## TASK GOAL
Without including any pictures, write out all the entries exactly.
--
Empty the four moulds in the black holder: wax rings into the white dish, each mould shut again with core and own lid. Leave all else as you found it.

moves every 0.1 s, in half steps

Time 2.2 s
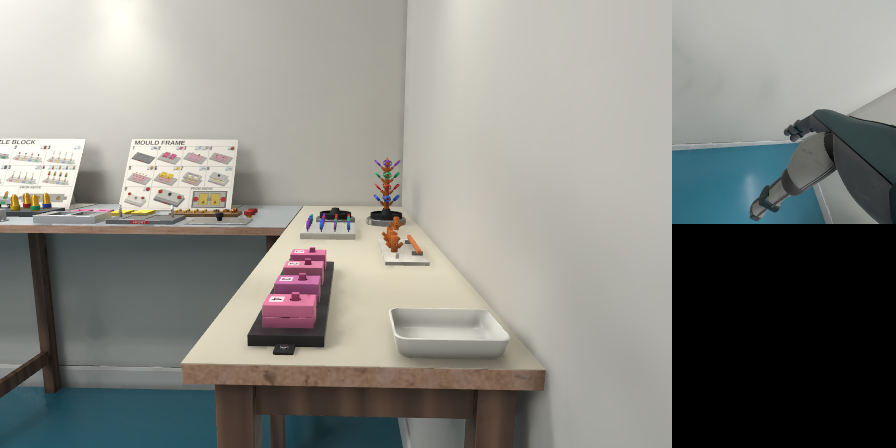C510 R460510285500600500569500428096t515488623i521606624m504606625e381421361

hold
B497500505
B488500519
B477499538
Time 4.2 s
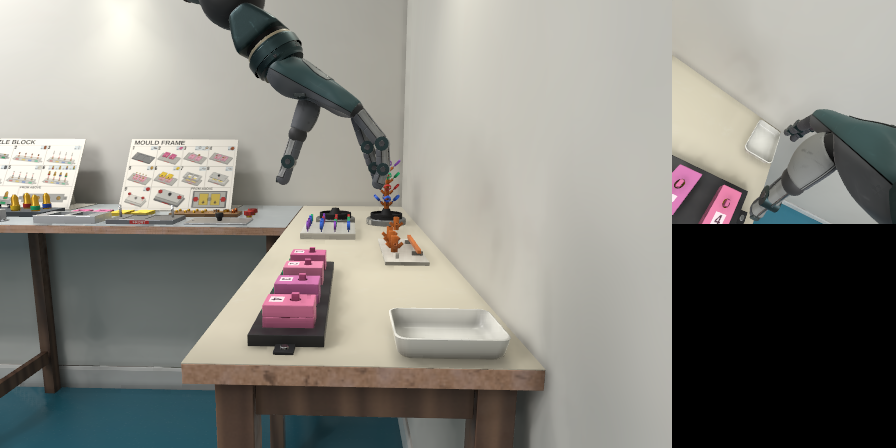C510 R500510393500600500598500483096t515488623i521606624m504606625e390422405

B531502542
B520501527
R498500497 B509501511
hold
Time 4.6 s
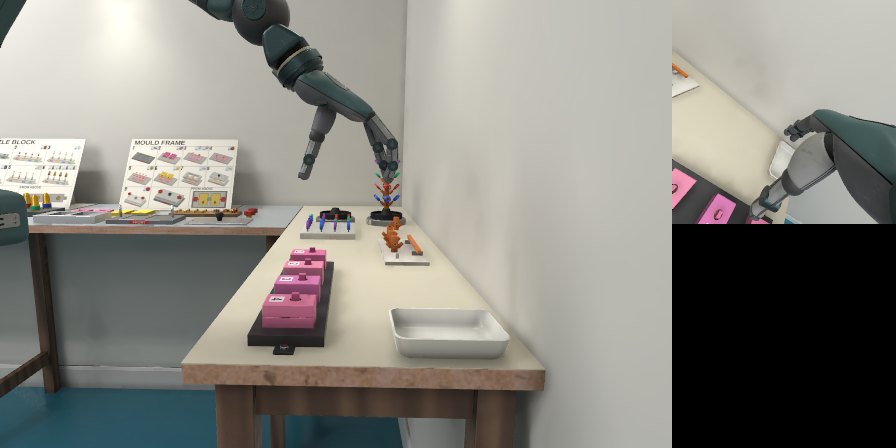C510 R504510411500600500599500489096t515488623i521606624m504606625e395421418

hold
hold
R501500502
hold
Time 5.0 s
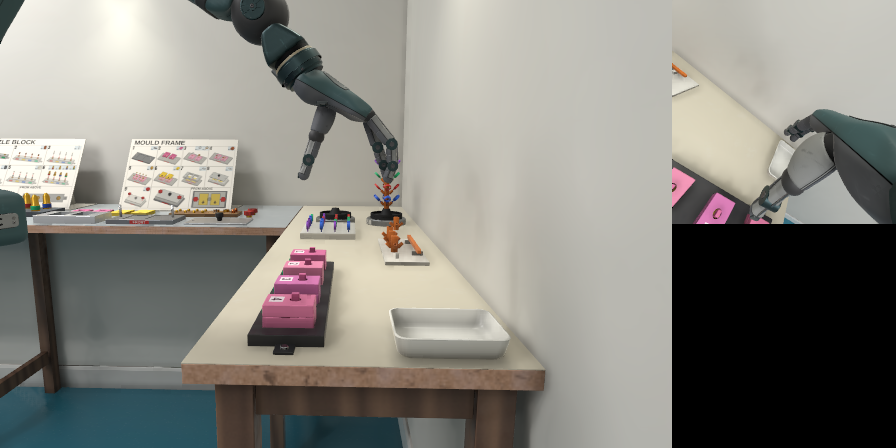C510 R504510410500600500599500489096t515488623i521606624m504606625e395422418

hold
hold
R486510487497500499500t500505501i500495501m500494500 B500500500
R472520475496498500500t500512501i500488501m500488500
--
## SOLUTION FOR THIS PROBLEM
Empty the four moulds in the black holder: wax rings into the white dish, each mould shut again with core and own lid. Leave all else as you found it.

moves every 0.1 s, in half steps

Time 2.2 s
C510 R460510285500600500569500428096t515488623i521606624m504606625e381421361

hold
B497500505
B488500519
B477499538
Time 4.2 s
C510 R500510393500600500598500483096t515488623i521606624m504606625e390422405

B531502542
B520501527
R498500497 B509501511
hold
Time 4.6 s
C510 R504510411500600500599500489096t515488623i521606624m504606625e395421418

hold
hold
R501500502
hold
Time 5.0 s
C510 R504510410500600500599500489096t515488623i521606624m504606625e395422418

hold
hold
R486510487497500499500t500505501i500495501m500494500 B500500500
R472520475496498500500t500512501i500488501m500488500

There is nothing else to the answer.